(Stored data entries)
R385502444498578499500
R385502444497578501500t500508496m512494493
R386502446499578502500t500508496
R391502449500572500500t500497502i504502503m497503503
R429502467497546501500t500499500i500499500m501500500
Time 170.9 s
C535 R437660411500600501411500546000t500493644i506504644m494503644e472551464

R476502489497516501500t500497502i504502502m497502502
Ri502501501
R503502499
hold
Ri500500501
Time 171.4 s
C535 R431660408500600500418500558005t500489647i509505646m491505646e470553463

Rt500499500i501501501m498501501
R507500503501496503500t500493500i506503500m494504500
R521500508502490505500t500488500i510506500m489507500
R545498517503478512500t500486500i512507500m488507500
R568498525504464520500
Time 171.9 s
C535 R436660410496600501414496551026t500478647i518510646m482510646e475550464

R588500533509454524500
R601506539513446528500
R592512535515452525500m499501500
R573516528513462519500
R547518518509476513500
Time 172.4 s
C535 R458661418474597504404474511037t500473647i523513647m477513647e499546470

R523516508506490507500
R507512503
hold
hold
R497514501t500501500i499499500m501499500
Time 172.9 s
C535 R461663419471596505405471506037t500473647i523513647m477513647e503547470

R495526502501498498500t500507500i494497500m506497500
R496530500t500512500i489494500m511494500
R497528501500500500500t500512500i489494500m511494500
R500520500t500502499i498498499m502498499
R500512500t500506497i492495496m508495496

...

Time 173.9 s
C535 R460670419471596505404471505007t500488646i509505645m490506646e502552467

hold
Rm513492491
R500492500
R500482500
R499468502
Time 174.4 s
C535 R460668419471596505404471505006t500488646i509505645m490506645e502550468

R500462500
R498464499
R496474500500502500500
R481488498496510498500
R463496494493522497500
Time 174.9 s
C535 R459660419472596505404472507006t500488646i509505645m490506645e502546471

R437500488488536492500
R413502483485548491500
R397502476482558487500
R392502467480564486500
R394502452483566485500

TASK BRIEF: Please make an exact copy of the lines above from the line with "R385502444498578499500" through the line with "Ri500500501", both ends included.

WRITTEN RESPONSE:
R385502444498578499500
R385502444497578501500t500508496m512494493
R386502446499578502500t500508496
R391502449500572500500t500497502i504502503m497503503
R429502467497546501500t500499500i500499500m501500500
Time 170.9 s
C535 R437660411500600501411500546000t500493644i506504644m494503644e472551464

R476502489497516501500t500497502i504502502m497502502
Ri502501501
R503502499
hold
Ri500500501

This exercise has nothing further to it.